Member of the Hawaii House of Representatives from the 36th district
- In office November 2012 – November 6, 2018
- Preceded by: Redistricted
- Succeeded by: Val Okimoto

Chair of the Hawaii Republican Party
- Acting
- In office September 26, 2011 – November 8, 2011
- Preceded by: Jonah Kaauwai
- Succeeded by: David S. Chang

Personal details
- Born: March 30, 1983 (age 43) Honolulu, Hawaii, U.S.
- Party: Democratic (2017–present)
- Other political affiliations: Republican (Before 2017) Independent (2017)
- Spouse: David S. Chang (2012–2017)
- Education: University of Hawaii, Manoa (BA) Georgetown University (MA)
- Website: Campaign website

= Beth Fukumoto =

American politician

Beth Keiko Fukumoto (formerly Fukumoto Chang, born March 30, 1983) is an American politician who served in the Hawaii House of Representatives from 2012 to 2018, representing District 36.

Fukumoto was first elected to the state House of Representatives in 2012 and was the youngest person to serve as the House Minority Leader.

In March 2017, she announced plans to change her party identification from Republican to Democrat citing concerns about racism and sexism. Fukumoto remained an independent until approval of her request to join the Democratic Party on June 19, 2017.
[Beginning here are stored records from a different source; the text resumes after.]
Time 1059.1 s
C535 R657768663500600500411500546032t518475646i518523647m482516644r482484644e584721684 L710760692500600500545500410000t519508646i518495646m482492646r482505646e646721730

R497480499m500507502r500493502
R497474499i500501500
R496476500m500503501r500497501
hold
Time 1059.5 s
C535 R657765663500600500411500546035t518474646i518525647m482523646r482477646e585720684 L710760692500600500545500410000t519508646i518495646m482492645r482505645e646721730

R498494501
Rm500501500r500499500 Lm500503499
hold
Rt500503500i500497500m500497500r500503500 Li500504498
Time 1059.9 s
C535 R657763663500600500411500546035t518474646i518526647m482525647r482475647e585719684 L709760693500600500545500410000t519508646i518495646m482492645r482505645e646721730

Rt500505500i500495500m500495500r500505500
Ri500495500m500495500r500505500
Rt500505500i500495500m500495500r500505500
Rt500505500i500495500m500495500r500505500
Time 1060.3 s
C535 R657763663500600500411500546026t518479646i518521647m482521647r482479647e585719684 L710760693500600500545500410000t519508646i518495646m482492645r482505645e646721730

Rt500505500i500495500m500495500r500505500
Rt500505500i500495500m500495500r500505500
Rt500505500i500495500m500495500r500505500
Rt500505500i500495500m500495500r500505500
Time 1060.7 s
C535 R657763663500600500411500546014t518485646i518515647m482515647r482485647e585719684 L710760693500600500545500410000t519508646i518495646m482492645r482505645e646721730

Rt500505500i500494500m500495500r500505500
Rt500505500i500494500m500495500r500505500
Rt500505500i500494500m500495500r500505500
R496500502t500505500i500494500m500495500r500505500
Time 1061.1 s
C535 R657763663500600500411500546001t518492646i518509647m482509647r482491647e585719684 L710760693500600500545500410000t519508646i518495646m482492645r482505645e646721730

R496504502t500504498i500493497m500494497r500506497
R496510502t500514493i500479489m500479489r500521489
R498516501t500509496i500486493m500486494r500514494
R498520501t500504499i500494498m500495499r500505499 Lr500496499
In 2018, Fukumoto ran in the Democratic primary for Hawaii's 1st congressional district in the 2018 elections to replace Colleen Hanabusa, who ran for Governor. The election was won by former Congressman Ed Case.

==Education==
Fukumoto graduated with honors from the University of Hawaii at Manoa with a B.A. in American Studies with a minor in Sociology. She later received a M.A. in English from Georgetown University.

==Hawaii House of Representatives==
=== Elections ===
- In 2016, Fukumoto was re-elected to represent District 36 by winning the general election, 6,792 votes (66.7%) against Democratic nominee, Marilyn B. Lee with 3,274 votes.
- In 2014, Fukumoto won District 36 primary election with 1,319 votes and won the November 4, 2014, general election with 5,880 votes (64.5%) against Democratic nominee, Marilyn B. Lee with 3,034 votes (33.3%)
- In 2012, Fukumoto won the general election with 5,334 votes (51.2%) against incumbent Democratic Representative Marilyn Lee, who had been redistricted from District 38.
- In 2010, Fukumoto ran unopposed in the September 18, 2010, Republican primary for District 37, but lost the November 2, 2010, general election to incumbent Representative Ryan Yamane.

=== Tenure ===
Fukumoto represented District 36, Mililani, Mililani Mauka, and Waipio Acres, the district in which she grew up.

In 2013, Fukumoto was awarded the James Madison Fellowship by the Millennial Action Project for her demonstrated success in transcending partisan lines. The Daily Beast named Fukumoto one of "Nine Women Remaking the Right." Fukumoto was also named by The Washington Post as a Top 40 under 40 Rising Political Star.

In February 2017, she was awarded the Aspen-Rodel Fellowship for demonstrating an outstanding ability to work responsibly across partisan divisions.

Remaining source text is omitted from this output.